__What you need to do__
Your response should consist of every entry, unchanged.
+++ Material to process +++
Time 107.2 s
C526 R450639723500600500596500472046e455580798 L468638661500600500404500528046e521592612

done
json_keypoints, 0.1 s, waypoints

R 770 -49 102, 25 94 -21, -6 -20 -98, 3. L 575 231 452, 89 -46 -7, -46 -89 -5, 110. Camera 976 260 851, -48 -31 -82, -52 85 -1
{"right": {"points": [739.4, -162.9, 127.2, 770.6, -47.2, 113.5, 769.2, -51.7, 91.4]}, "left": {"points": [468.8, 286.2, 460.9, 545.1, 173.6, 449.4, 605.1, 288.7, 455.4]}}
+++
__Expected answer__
Time 107.2 s
C526 R450639723500600500596500472046e455580798 L468638661500600500404500528046e521592612

done
json_keypoints, 0.1 s, waypoints

R 770 -49 102, 25 94 -21, -6 -20 -98, 3. L 575 231 452, 89 -46 -7, -46 -89 -5, 110. Camera 976 260 851, -48 -31 -82, -52 85 -1
{"right": {"points": [739.4, -162.9, 127.2, 770.6, -47.2, 113.5, 769.2, -51.7, 91.4]}, "left": {"points": [468.8, 286.2, 460.9, 545.1, 173.6, 449.4, 605.1, 288.7, 455.4]}}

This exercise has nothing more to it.